Optionally, a final line containing `%%' may follow the rules. The following sections cover the `definitions' and `rules' sections.

3.1: Definitions section

Flexc++ supports command-line options and input-file directives controlling flexc++'s behavior. Directives are covered in the next section (3.1.1), options are covered in the section 1.1.1.

The definitions section may also contain declarations of named regular expressions. A named regular expression looks like this:

name   pattern

Here, name is an identfier, which may also contain hyphens (-); `pattern' is a regular expression, see section 3.4. Patterns start at the first non-blank character following the name, and end at the line's last non-blank character. A named regular expression cannot contain comment.

Finally, the definitions section may be used to declare mini-scanners (a.k.a. start conditions), cf. section 3.7. Start conditions are very useful for defining small `sub-languages' inside the language whose tokens must be recognized by the scanner. A commonly encountered example is the start condition recognizing C style multi-line comment.

3.1.1: Directives

Some directives require arguments, which are usually provided following separating (but optional) = characters. Arguments of directives are text, surrounded by double quotes (strings), or embedded in raw string literals (rawstrings). Double quotes or backslashes inside strings must themselves be preceded by backslashes; these backslashes are not required when rawstrings are used.
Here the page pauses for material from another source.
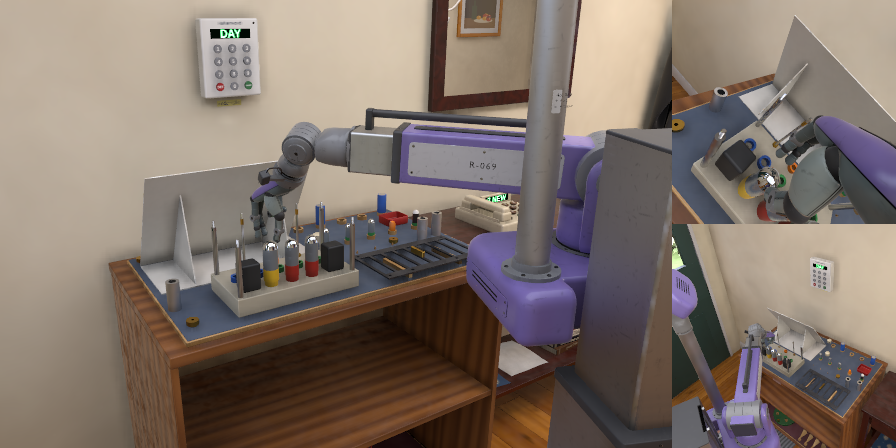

The %s and %x directives are immediately followed by name lists, consisting of identifiers separated by blanks. Here is an example of the definition of a directive:


    %class-name = "MyScanner"
        

Directives accepting a `filename' do not accept path names, i.e., they cannot contain directory separators (/); options accepting a 'pathname' may contain directory separators. A 'pathname' using blank characters should be surrounded by double quotes.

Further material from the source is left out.